Reaction of compounds of formula (9) with thiolate (3) in a solvent such as acetonitrile in the presence of a base e.g. a tertiary amine base such as diisopropylethylamine DIPEA at a temperature up to the reflux temperature gives the 3-aminothienopyridones of formula (10).

Target compounds of formula I can be prepared by reaction of compounds of formula (10) with a substituted pyridine, wherein Q is a leaving group such as triflate or a halide e.g. bromine, in the presence of a transition metal catalyst e.g. a palladium catalyst. The reaction may be conveniently carried out in a solvent such as toluene or ethylene glycol dimethyl ether (DME) at an elevated temperature, e.g. the reflux temperature, using a catalyst such as tris(dibenzylideneacetone)dipalladium (0), a phosphine ligand such as 2,2′-bis(diphenylphosphino)-1,1′-binaphthyl, 4,5-bis(diphenylphosphino)-9,9-dimethylxanthene (Xantphos) or tri-tertbutylphosphine, and a base such as caesium carbonate or tripotassium phosphate. Where desired alternative reaction conditions from the literature may be used as previously described above. In an alternative procedure a copper catalyst, e.g. copper(I) iodide may be employed.
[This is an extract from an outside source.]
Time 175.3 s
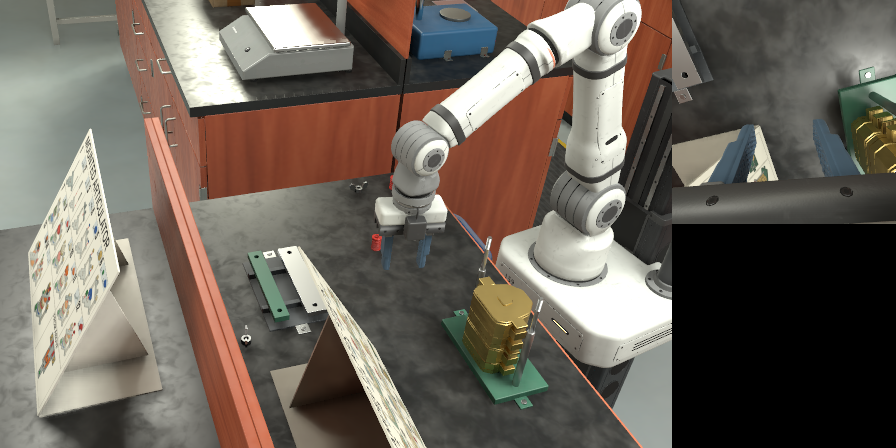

The reaction may be done in the presence of a base e.g. tripotassium phosphate, optionally in a suitable solvent such as an alcohol, e.g. isopropanol, or an ether, e.g. 1,4-dioxan. A chelating ligand such as ethylene glycol or N,N-dimethylethanolamine may also be used. In reactions of this type Q is typically a halogen atom, especially an iodine atom. After deprotection of the HNR3R4 substituent, if necessary, the target compounds of formula I are obtained.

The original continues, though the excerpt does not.